Masterclass SOC Analyst Live-Online Training - Webinar von Bechtle AG

Masterclass SOC Analyst Course (SOC): #- Module1: Monitoring operations in Azure AD: including: Azure Active Directory Operations and Logs; Azure AD Roles; Identity Protection – Roles, Review access, alerts, Discovery and Insights; How to deal with Audit Log #- Module2: Microsoft 365 security: including: Secure Score and Security Center; Best Practices for Improving Your Secure Score; Azure Defender for Servers #- Module3: Microsoft 365 Defender for Endpoint – EDR: including: Intro 101 (configuration, device inventory, concept, Report, alerts) and EDR deployment; Security Operations best practices with Microsoft EDR; How to manage Incidents; Kusto language 101 – basic and advanced queries; Advanced Hunting #- Module4: eXtended Detection and Response with Sentinel: including: Sentinel 101 - Azure Sentinel Dashboards, Connectors; Understanding Normalization in Azure Sentinel; Cloud & on-prem architecture; Workbooks deep dive - Visualize your security threats and hunts; Incidents; KQL intro (KQL hands-on lab exercises) and Optimizing Azure Sentinel KQL queries performance; Auditing and monitoring your Azure Sentinel workspace; Sentinel configuration with Microsoft Cloud stack, EDR and MCAS; Fusion ML Detections with Scheduled Analytics Rules; Streamlining your SOC Workflow with Automated Notebooks #- Module5: Microsoft Cloud App Security: including: Intro do MCAS; Enabling Secure Remote Work; App Discovery and Log Collector Configuration; Extending real-time monitoring & controls to any app; Connecting 3rd party Applications

The course is dedicated for people who want to learn about Microsofts cloud environment monitoring tools and framework.

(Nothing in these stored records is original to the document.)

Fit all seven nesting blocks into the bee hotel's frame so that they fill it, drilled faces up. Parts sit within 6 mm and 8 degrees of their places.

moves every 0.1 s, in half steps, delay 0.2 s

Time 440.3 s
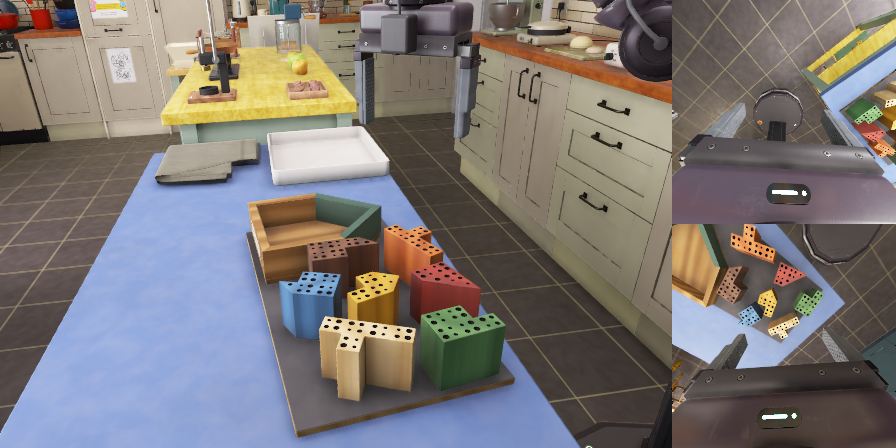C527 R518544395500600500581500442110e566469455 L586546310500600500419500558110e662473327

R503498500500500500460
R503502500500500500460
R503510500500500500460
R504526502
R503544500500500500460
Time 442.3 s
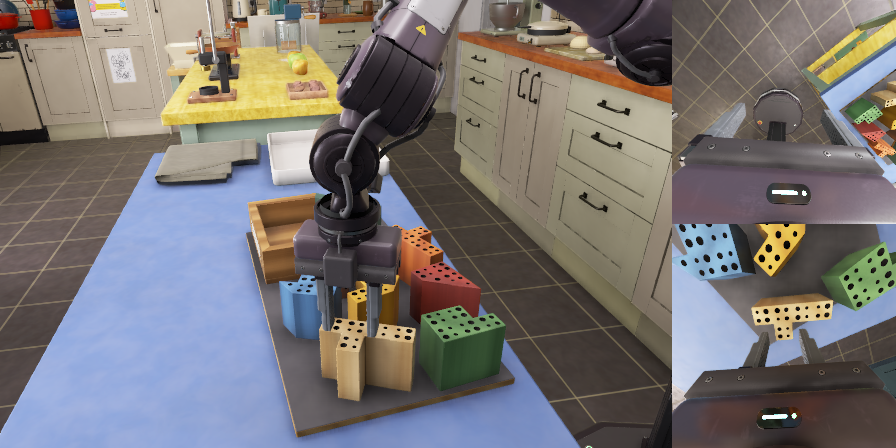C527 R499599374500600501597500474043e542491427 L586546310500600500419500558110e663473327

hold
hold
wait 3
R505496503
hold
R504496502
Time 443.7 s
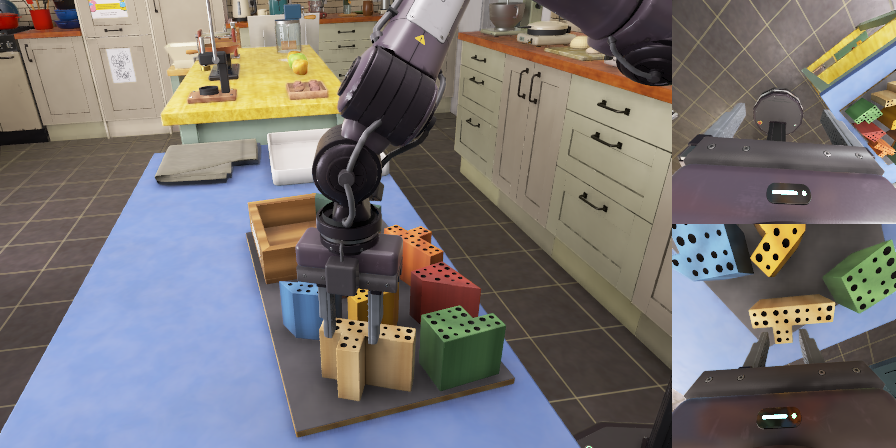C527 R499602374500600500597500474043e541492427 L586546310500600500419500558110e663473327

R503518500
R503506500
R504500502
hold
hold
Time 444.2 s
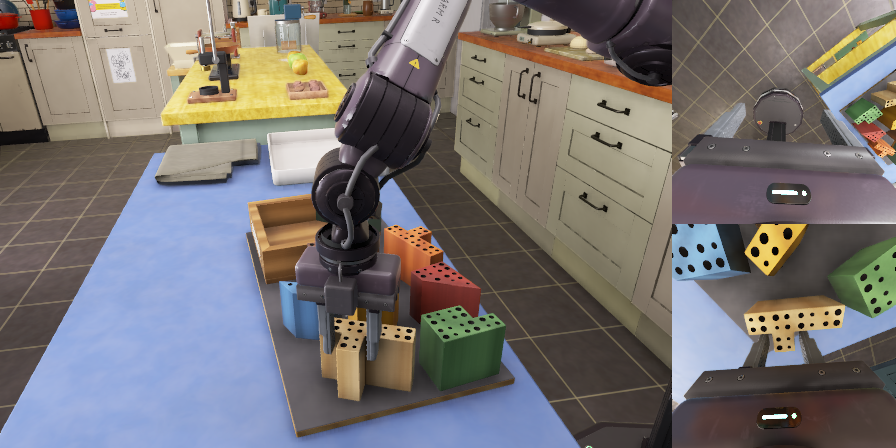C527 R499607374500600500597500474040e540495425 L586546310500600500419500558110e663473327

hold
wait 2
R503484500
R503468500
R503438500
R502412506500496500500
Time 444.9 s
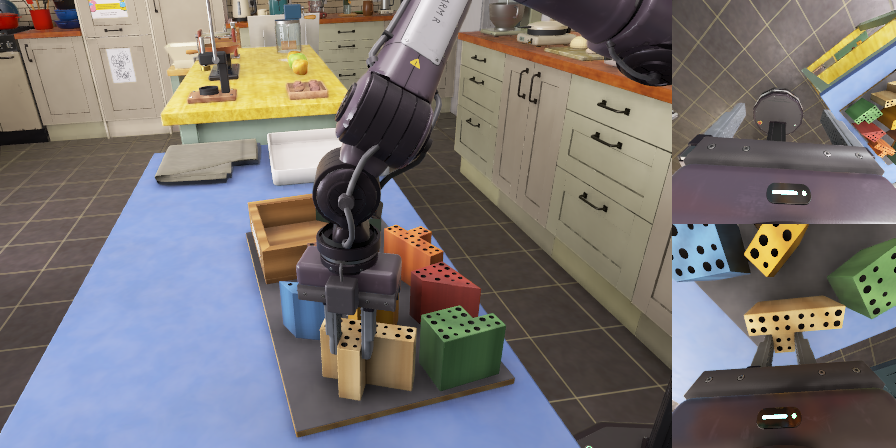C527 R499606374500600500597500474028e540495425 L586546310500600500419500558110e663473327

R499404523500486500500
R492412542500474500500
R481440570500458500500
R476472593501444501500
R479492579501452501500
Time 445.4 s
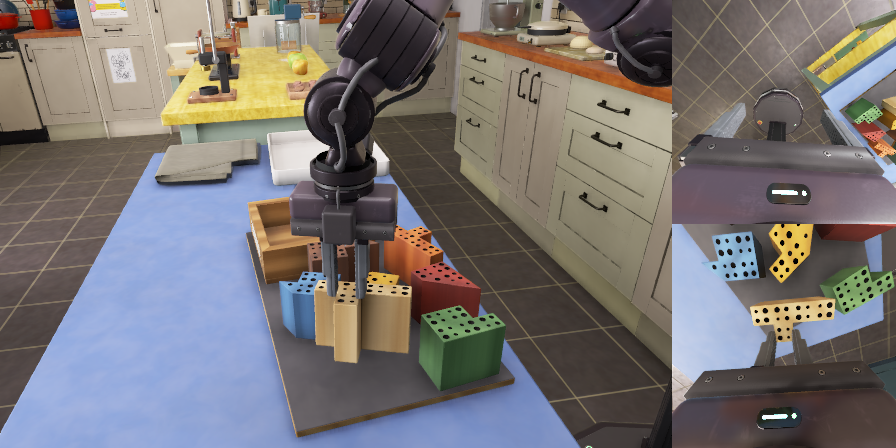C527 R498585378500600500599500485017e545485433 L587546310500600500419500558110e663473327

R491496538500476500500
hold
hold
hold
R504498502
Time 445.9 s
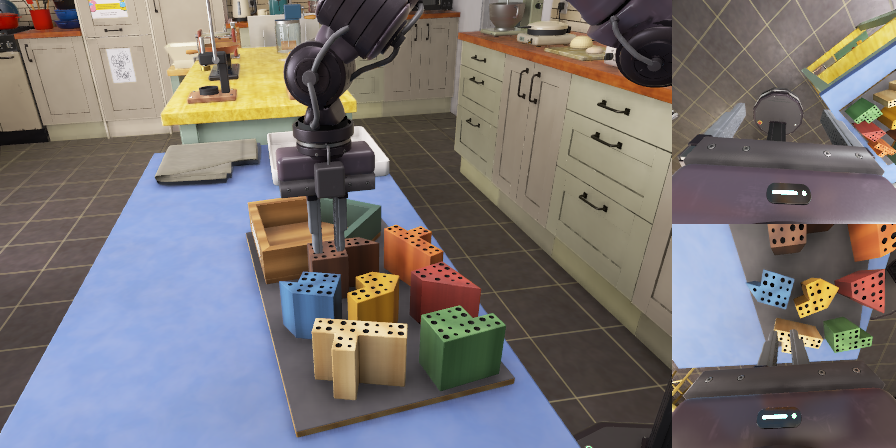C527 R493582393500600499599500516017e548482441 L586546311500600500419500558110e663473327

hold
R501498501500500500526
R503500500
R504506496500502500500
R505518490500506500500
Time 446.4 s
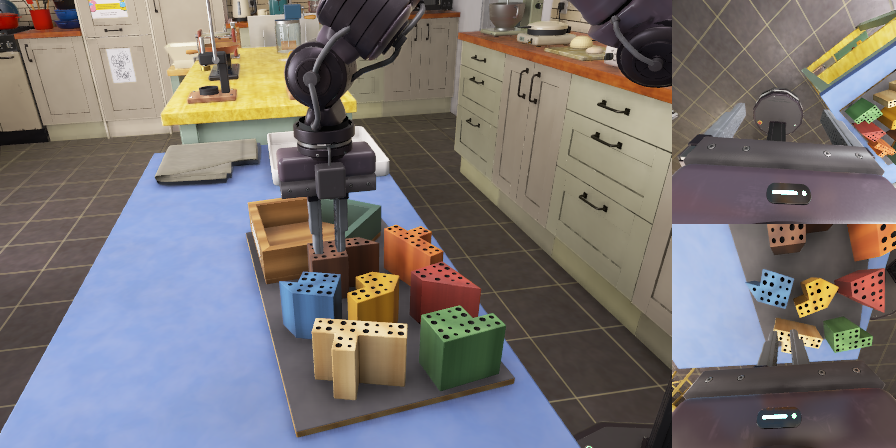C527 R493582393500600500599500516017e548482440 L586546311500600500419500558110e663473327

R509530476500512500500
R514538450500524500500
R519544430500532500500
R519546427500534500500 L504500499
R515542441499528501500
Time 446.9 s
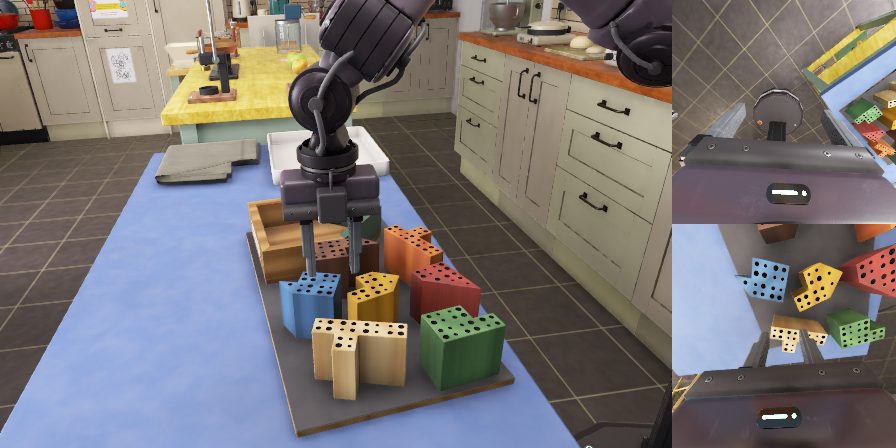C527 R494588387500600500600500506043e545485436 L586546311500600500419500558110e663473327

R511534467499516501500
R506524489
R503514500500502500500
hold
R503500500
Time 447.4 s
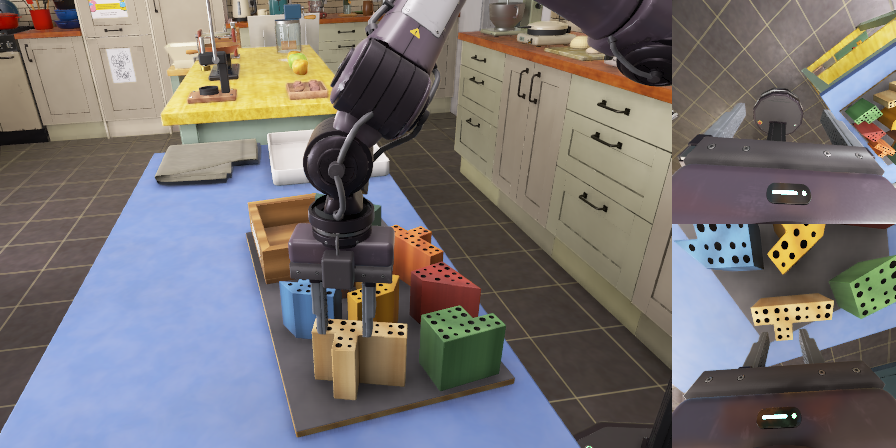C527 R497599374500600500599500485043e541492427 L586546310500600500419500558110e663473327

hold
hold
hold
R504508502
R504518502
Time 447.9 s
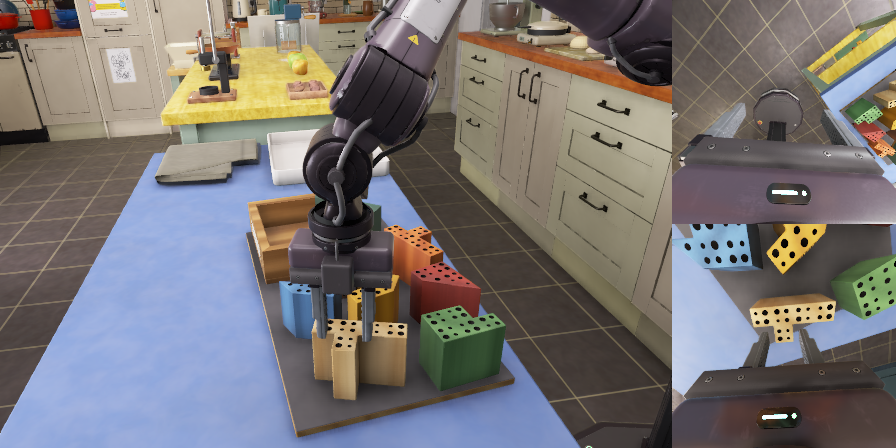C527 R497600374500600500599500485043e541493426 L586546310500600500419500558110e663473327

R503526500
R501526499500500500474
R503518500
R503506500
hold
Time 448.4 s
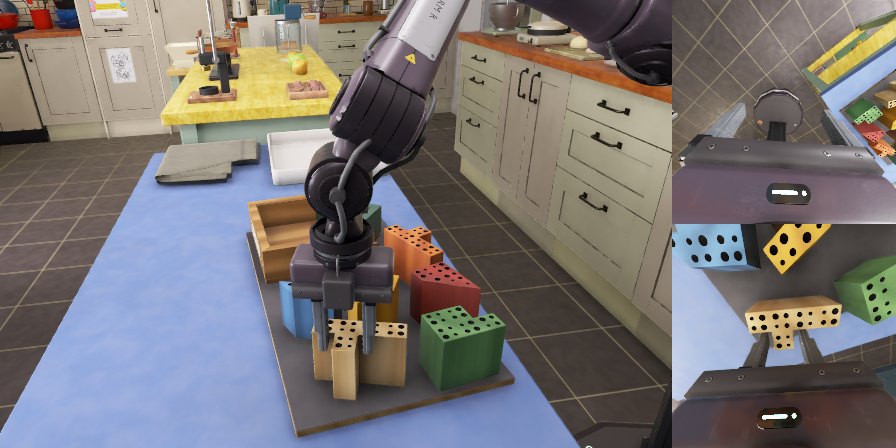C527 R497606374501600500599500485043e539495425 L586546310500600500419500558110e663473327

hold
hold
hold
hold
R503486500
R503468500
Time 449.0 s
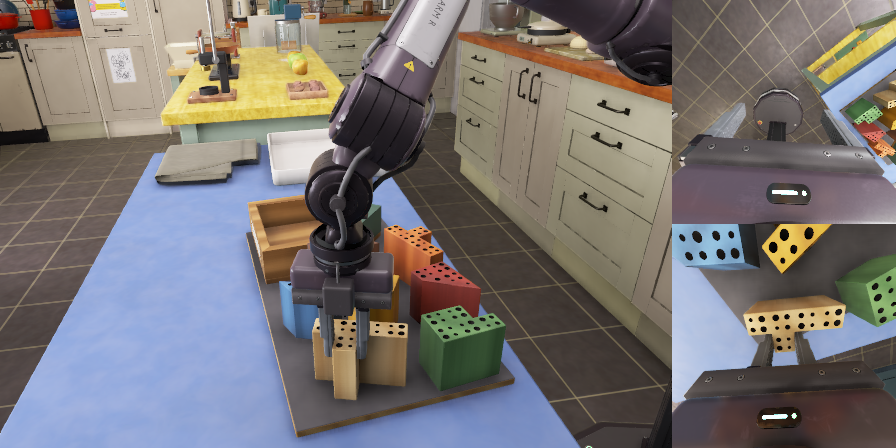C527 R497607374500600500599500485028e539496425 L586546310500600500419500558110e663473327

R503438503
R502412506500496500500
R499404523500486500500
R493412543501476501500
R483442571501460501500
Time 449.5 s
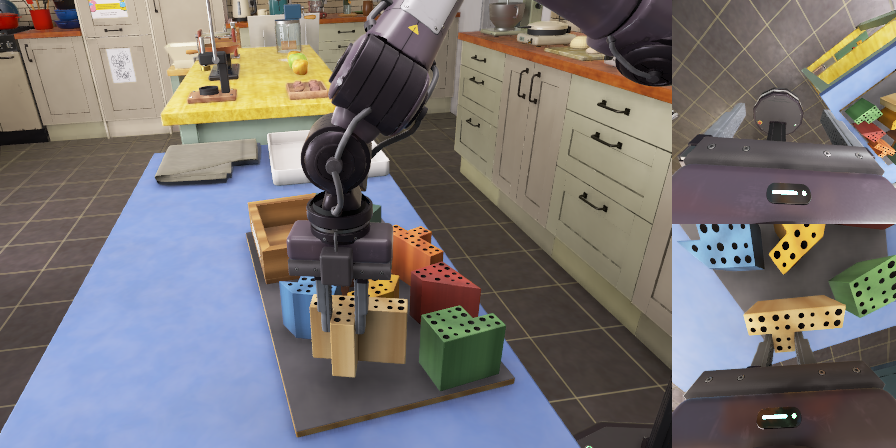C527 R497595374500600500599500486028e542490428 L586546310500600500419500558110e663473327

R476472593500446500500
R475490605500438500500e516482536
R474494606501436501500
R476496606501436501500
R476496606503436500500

At the beginning, you will be introduced to the management of Azure Active Directory, service auditing and logs, roles related to monitoring threats in the cloud, or the implementation of PIM and PAM services. The next module is to walk you through the secure score functionality and how to improve it with cloud security configuration best practices, Azure Defender for servers and security standards recommendations. During the course you will be able to configure an environment with EDR enabled, where we will try to attack endpoints and user identity and see how EDR behaves. Then we will go through security operations best practices and make hunting queries. The implemented EDR solution and other components of the security stack will be linked within the Microsoft SIEM - Sentinel, which will allow monitoring and implementation of responses to threats.